Researching Search Engine Results and How People Use Them for Research

Jan 3, 2006 - 1:44 pm 0 by

I'm meddling in Bill Slawski's territory here, in that he's better known for presenting and analyzing papers on search engine technology. However, I caught this one and since it uses usability testing scenerios in the research, I gave it a shot.

The paper is Using meaningful and stable categories to support exploratory web search: Two formative studies by Bill Kules and Ben Shneiderman, of the Department of Computer Science, Human-Computer Interaction Laboratory and Institute for Advanced Computer Studies, University of Maryland.

The purpose of the study is to better understand how people use search engines to research topics - specifically, how categorization of search results applies to the end user experience.

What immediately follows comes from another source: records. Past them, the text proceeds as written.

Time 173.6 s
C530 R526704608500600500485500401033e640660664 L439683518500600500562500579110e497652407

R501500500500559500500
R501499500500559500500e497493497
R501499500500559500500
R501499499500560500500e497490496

"Categorizing web search results into comprehensible visual displays using meaningful and stable classifications can support user exploration, understanding, and discovery. We report on two formative studies in the domain of U.S. government web search that investigated how searchers use categorized overviews of search results for complex, exploratory search tasks."

They ran test subjects through a variety of tasks. Here is one example.

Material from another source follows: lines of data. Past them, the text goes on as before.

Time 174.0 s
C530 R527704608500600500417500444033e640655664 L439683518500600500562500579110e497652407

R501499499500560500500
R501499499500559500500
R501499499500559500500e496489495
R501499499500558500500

"Scenario 2 (Breast cancer) - You are a 30-year old journalist writing an article on breast cancer and what the federal government is doing about it. You are exploring the topic, starting by looking on the Web to find out what kind of information is available. You have just entered the search terms "breast cancer".
For each test scenerio, three tasks were applied. An example:

"The web contains a variety of sources, perspectives and viewpoints on almost any given topic, and this is true within the federal government. Find 3 web pages providing different aspects of or perspectives on this topic. (Time limit: 3-4 minutes)"

They rated search results, including things like understandability, helpful or unhelpful, and frustrating or satisfying.

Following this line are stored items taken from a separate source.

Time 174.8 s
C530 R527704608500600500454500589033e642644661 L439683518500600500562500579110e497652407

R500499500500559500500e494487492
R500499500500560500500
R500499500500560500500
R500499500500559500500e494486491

If you visit the paper, scan to section 3.7.5. Observations and participant comments to read the results. An example:

"A few participants would scan down one or two pages, and then scan up from the bottom, stating that they expected the lower-ranked results would produce different perspectives. Most participants scanned either the title only or title and snippet. Very few of these participants appeared to use the department/agency name."

It's juicy stuff for search engines, and also for web site optimizers who are curious about how search results factor into conversions, traffic and rank.